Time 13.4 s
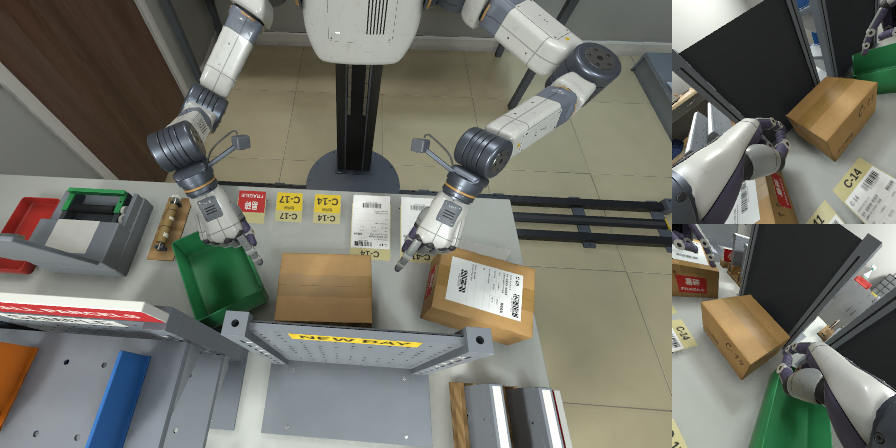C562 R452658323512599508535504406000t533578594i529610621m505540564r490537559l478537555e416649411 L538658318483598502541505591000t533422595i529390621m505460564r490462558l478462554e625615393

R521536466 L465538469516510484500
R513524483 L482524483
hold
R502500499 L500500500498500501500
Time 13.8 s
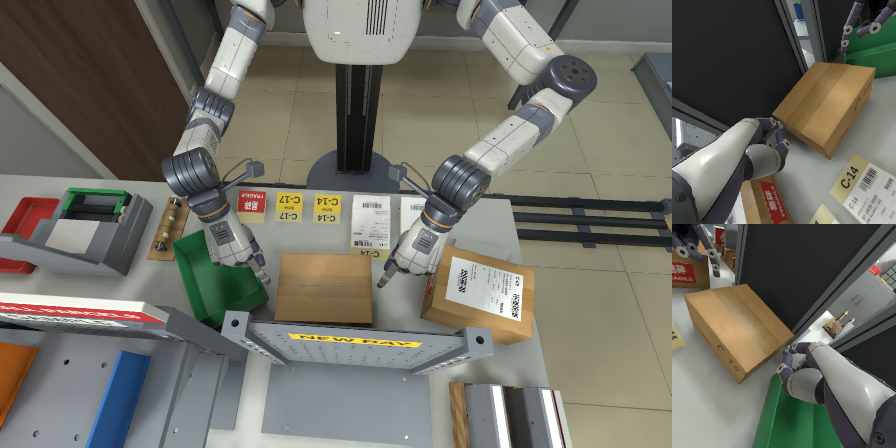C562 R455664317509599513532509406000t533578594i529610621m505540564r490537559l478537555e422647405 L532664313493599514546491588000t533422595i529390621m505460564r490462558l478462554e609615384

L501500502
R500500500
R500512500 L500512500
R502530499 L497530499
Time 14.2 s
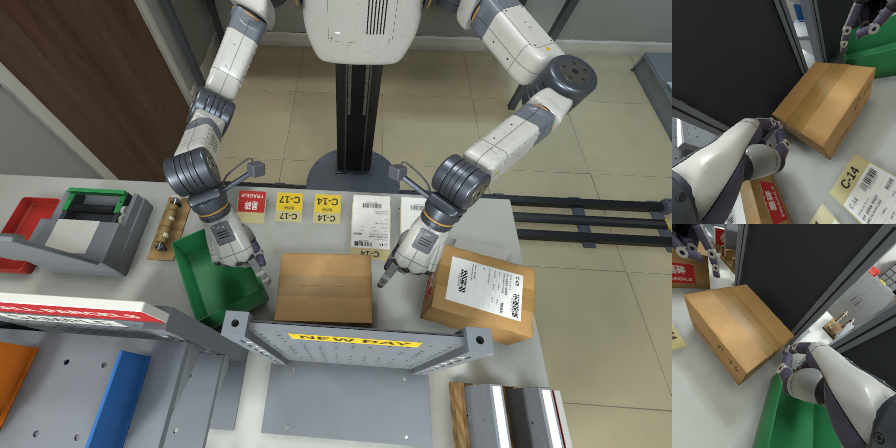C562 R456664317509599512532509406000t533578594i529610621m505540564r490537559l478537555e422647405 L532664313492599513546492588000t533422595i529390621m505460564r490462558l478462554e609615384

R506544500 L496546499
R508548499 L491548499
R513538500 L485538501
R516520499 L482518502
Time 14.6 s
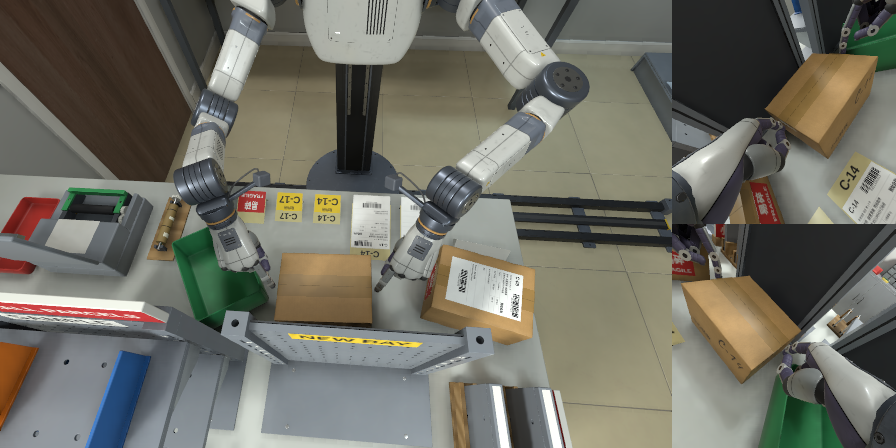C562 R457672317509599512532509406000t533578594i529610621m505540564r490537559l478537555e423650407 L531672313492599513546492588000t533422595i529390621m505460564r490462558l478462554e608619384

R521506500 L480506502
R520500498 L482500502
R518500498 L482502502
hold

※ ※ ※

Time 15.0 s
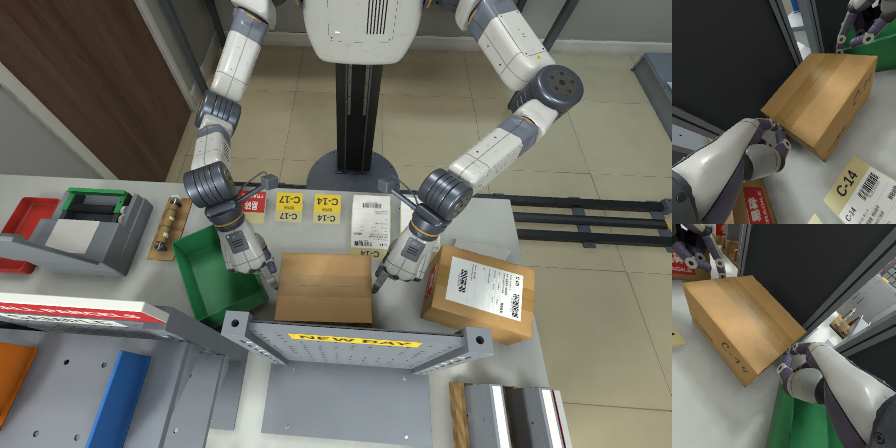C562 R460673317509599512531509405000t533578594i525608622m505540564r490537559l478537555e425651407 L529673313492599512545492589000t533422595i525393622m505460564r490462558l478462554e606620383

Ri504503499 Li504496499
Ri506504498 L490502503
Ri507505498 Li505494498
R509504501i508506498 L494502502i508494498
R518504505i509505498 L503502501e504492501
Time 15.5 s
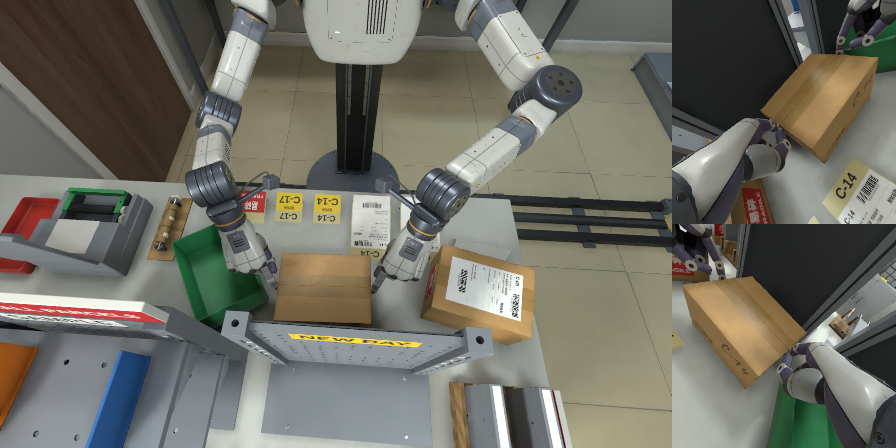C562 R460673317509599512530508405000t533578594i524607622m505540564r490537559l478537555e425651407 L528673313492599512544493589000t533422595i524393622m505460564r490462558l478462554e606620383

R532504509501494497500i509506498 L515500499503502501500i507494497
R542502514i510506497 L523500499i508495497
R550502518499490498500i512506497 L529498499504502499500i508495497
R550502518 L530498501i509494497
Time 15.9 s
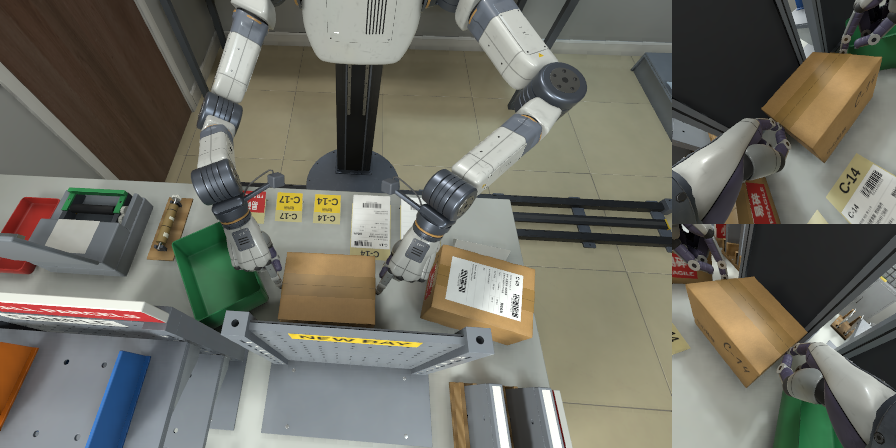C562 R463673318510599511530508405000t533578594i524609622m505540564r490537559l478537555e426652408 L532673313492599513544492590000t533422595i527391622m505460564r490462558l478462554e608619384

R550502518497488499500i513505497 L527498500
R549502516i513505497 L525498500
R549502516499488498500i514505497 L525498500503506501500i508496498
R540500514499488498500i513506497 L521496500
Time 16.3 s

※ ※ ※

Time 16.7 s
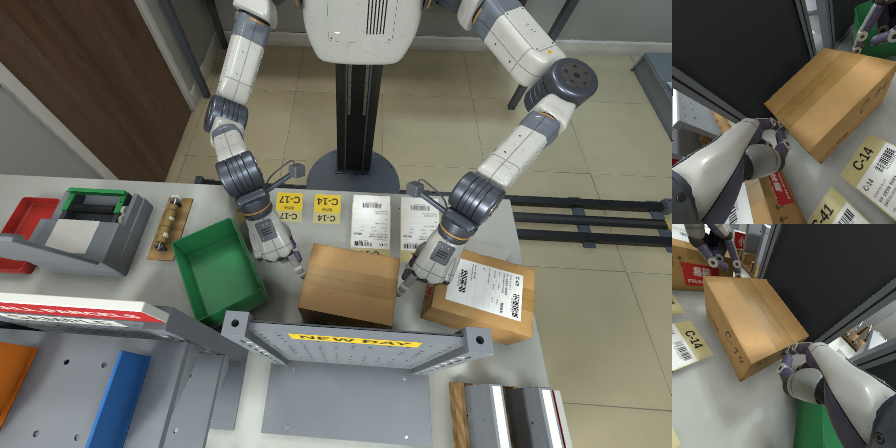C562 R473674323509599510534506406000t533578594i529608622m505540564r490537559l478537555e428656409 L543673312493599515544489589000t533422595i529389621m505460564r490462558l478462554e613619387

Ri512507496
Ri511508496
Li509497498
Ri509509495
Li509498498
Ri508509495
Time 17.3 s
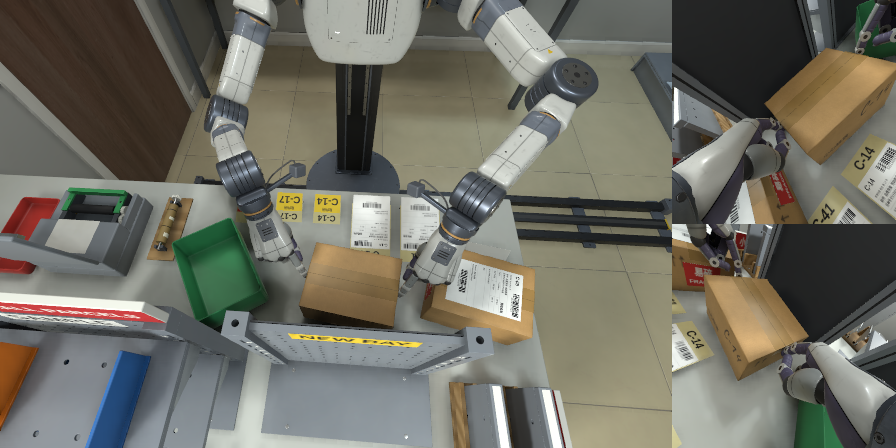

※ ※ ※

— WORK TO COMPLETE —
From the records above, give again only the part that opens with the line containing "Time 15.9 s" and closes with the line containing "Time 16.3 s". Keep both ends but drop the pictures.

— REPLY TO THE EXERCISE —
Time 15.9 s
C562 R463673318510599511530508405000t533578594i524609622m505540564r490537559l478537555e426652408 L532673313492599513544492590000t533422595i527391622m505460564r490462558l478462554e608619384

R550502518497488499500i513505497 L527498500
R549502516i513505497 L525498500
R549502516499488498500i514505497 L525498500503506501500i508496498
R540500514499488498500i513506497 L521496500
Time 16.3 s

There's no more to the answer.